Wednesday’s moves follow the release of new jobs data. ADP said 89,000 private payrolls were added last month. That’s well below a Dow Jones forecast of 160,000 and fewer than an upwardly revised 180,000 payroll additions from August.
Treasury yields pulled back slightly from their 2007-level highs on the data. The 10-year Treasury yield was last trading at 4.735%.
“Anytime you have big momentum in one direction, there’s going to be days where you get a little bit of reprieve and in this case, you get a reprieve in rates and equities. The broader trend is really the downside from here,” said Ross Mayfield, investment strategy analyst at Baird.
Higher interest rates have increased fears of a recession and have pushed mortgage rates near 8%. Consequently, mortgage demand fell to its lowest levels since 1996.
“The market is being dragged around by interest rates,” said Harris Financial Group managing partner Jamie Cox. “[We’re] seeing a divergence — a big difference — between fixed income and equities,” he added.
Investors remain on edge and are looking toward Friday’s release of September’s nonfarm payrolls data for more indications on the strength of the labor market.
The data comes on the back of a losing session on Wall Street after job openings data indicated the labor market is still strong and bond yields marched higher.
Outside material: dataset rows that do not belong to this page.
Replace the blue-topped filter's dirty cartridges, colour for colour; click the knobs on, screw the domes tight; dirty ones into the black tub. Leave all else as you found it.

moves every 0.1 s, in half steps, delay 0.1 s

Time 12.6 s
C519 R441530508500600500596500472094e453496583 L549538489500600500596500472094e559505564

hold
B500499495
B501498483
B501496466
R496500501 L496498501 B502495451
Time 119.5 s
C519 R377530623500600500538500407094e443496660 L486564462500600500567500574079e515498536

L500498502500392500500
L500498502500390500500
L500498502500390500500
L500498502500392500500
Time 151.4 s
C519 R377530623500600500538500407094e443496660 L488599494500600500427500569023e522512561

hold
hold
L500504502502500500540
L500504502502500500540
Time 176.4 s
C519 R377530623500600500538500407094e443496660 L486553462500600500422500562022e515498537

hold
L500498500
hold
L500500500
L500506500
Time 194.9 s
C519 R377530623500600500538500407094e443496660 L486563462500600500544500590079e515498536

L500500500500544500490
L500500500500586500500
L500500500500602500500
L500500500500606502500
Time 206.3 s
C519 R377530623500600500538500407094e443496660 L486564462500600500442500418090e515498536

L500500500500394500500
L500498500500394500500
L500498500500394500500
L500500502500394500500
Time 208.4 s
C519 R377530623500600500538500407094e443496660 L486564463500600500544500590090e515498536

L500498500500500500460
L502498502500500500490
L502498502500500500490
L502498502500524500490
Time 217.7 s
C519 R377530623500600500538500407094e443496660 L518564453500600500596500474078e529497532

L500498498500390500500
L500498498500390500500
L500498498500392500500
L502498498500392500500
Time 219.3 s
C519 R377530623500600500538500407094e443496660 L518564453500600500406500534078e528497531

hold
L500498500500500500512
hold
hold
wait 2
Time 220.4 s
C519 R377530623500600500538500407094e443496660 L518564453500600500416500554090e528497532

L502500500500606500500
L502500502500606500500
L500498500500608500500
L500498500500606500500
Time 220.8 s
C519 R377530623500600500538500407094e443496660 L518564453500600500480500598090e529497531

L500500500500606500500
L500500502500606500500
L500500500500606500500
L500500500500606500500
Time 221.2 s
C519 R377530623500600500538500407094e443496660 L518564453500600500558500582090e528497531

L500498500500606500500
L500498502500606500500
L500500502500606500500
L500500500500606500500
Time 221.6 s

The yields on the 10-year and 30-year Treasurys reached their highest levels since 2007. Meanwhile, the Dow notched its worst session since March and turned negative for the year.
“I don’t think you get a broader [rally] participation until rates ease up, and that’s only if rates ease without some sort of financial crisis or hard landing recession,” Mayfield said. “Every day that we’re this high on rates [and] every basis point deeper into restrictive territory, probably reduces the odds of a soft landing in 2024.”